墓地の年間管理料は誰が払う?滞納したときの流れも解説

守勝|三重県のお墓掃除・墓石コーティング・お参り代行

 

「毎年、お墓の管理料の納付書が届くけれど、父が亡くなったあとは誰が払えばいいのだろう」「兄が払ってくれていたはずだが、最近どうなっているか分からない」——お墓を受け継ぐ場面で、こうしたご相談をいただくことがあります。

お墓の年間管理料は、金額こそ大きくないことが多いものの、払う人が決まらないまま何年も過ぎてしまうことがあります。そして、その状態が長く続くと、お墓そのものの行く末に関わってきます。

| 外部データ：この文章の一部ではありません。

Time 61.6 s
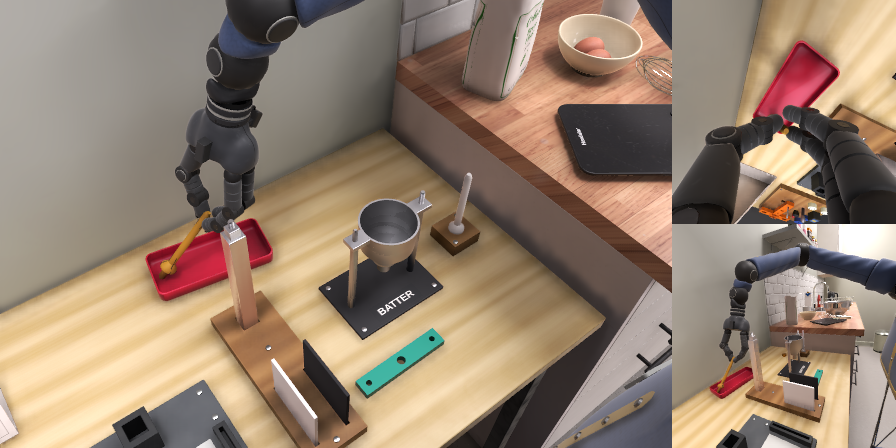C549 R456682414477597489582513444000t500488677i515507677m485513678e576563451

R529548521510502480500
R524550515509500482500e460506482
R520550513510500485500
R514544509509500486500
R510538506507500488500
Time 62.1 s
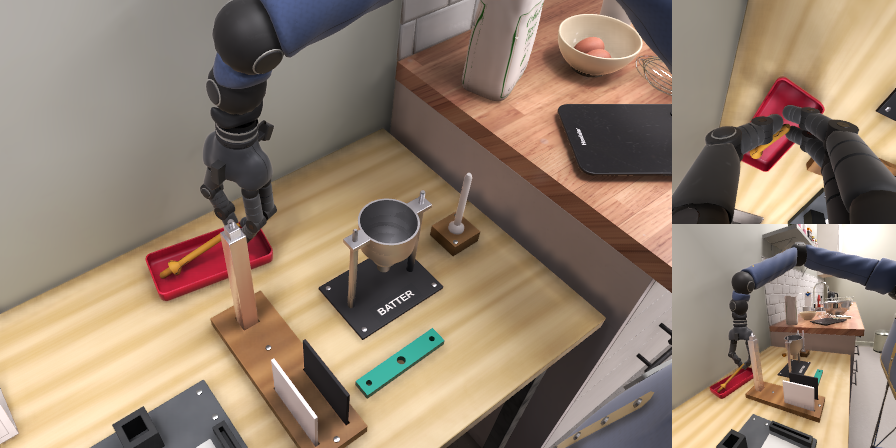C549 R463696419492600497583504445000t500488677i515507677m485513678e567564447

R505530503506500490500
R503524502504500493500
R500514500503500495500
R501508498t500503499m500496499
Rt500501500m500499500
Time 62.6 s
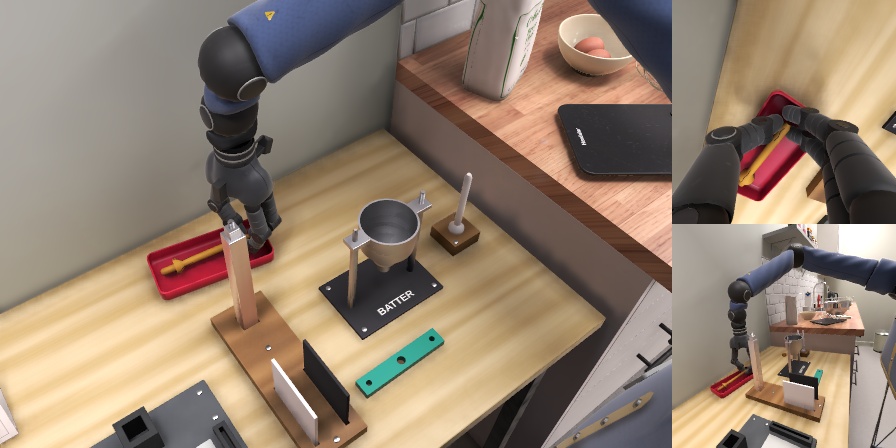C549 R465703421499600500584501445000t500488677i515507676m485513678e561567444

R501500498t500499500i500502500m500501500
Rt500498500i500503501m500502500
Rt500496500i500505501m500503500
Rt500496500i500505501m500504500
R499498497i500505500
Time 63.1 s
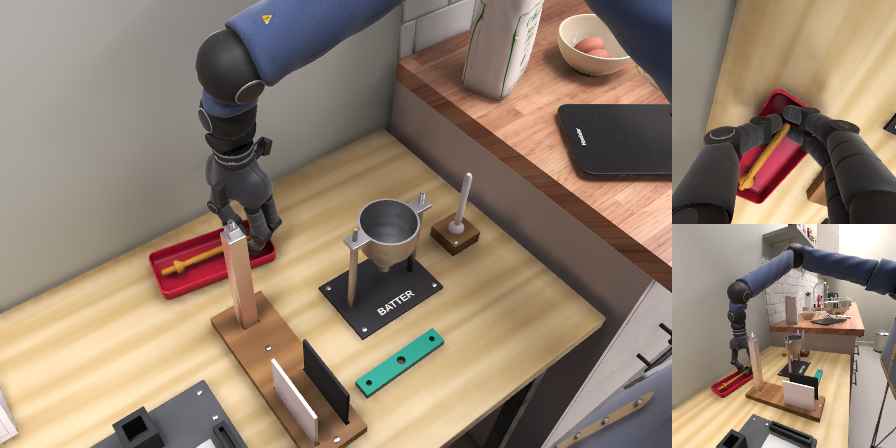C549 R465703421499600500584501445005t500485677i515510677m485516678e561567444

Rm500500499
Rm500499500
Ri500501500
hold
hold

この記事では、三重県のお墓掃除・墓石コーティングを専門にしている守勝(もりしょう)が、年間管理料は誰が払うものなのか、滞納が続くとどうなるのかを、法令や公的な調査でわかっている範囲でご説明します。なお、実際の取り決めは墓地ごとの規約で異なりますので、最後は必ずお手元の書類と管理者へのご確認をお願いいたします。

そもそも年間管理料は、何のための費用なのか

年間管理料は、多くの場合、ご自身の区画の中を掃除してもらうための費用ではありません。総務省が令和5年に公表した公営墓地の調査報告書では、管理料を「墓地等の共用部分についての支出等を補填するための費用として、毎月、毎年等の一定の期間単位で徴収するもの」と説明しています。

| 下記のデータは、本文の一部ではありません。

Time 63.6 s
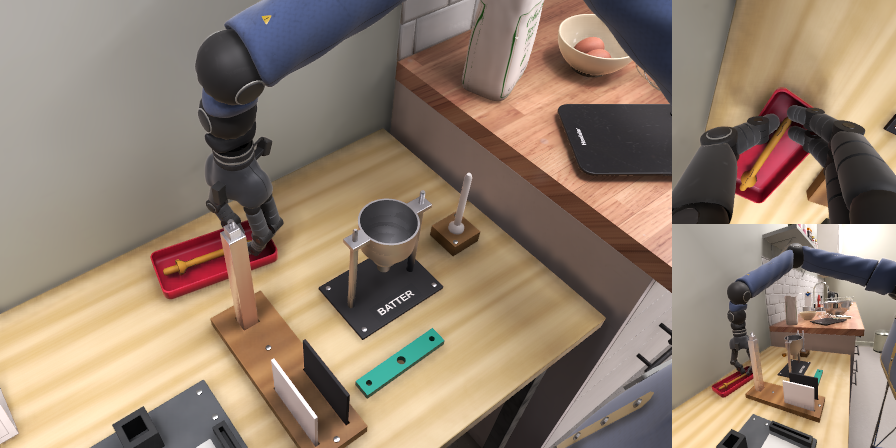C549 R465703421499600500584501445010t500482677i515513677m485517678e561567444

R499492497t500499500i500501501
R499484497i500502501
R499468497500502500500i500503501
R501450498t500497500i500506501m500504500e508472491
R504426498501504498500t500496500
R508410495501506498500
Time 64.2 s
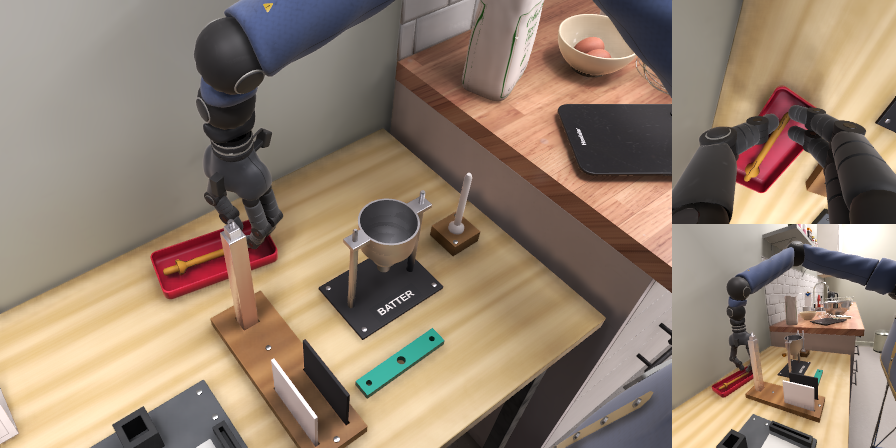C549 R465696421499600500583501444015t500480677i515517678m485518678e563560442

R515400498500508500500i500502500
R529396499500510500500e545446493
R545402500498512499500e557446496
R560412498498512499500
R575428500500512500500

一般に共用部分と呼ばれるのは、たとえば次のような場所です。どこまでを共用部分とするかは墓地によって異なります。

▶ 管理料でまかなわれることが多いもの

・墓地内の通路や階段、駐車場
・水汲み場、手桶やひしゃくの用意
・ごみ置き場の管理
・共用部分の草刈りや植栽の手入れ
・管理事務所の運営、照明や設備の維持

つまり、お参りに来られる方みんなが使う場所を保つための費用です。反対に、ご自身の区画の中、墓石そのもののお手入れは、使用者であるご家族の役割とされているのが一般的です。「管理料を払っているのに墓石が汚れたままだ」と感じられる背景には、この線引きがあります。

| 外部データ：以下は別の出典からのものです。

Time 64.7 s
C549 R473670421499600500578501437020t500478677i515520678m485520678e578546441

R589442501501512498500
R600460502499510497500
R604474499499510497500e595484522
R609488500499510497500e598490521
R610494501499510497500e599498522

お墓まわりのお手入れをどこまでご自身でされるかは、お墓掃除の正しい手順と持ち物リストもあわせてご覧ください。手が回らない部分だけをお任せいただくことも可能で、作業内容と費用は守勝の料金案内でご確認いただけます。

最初に納めた「永代使用料」とは別のもの

お墓を建てるときに納める永代使用料は、その区画を使わせていただく権利に対してお支払いするもので、多くの墓地では土地を買い取るものではないと説明されています。一度納めれば以後の負担がなくなるわけではなく、権利を持ち続けるあいだは毎年の管理料が発生する、という組み立てになっている墓地が多くあります。

なお、金額や納付の時期は墓地によってさまざまです。市や町が運営する公営墓地は条例で、民営霊園や寺院の墓地は使用規則などで定められています。全国一律の相場というものはありませんので、お手元の使用許可証や納付書、規約をご確認いただくのが確実です。

年間管理料は誰が払う? 名義人と承継の考え方

管理料をお支払いいただくのは、原則として墓地の使用者として登録されている方(名義人)です。ご家族の中で実際に振り込む方が別にいても、墓地との関係で責任を負うのは名義人、という整理になります。

▶ 名義人が亡くなったときはどうなるのか

お墓は、預貯金や不動産のように相続人で分け合う財産とは別のものとして扱われます。民法第897条は、系譜・祭具および墳墓の所有権について、「慣習に従って祖先の祭祀を主宰すべき者が承継する」と定めており、亡くなった方の指定があるときはその方が承継するとされています。慣習がはっきりしないときは、家庭裁判所が定めることになっています。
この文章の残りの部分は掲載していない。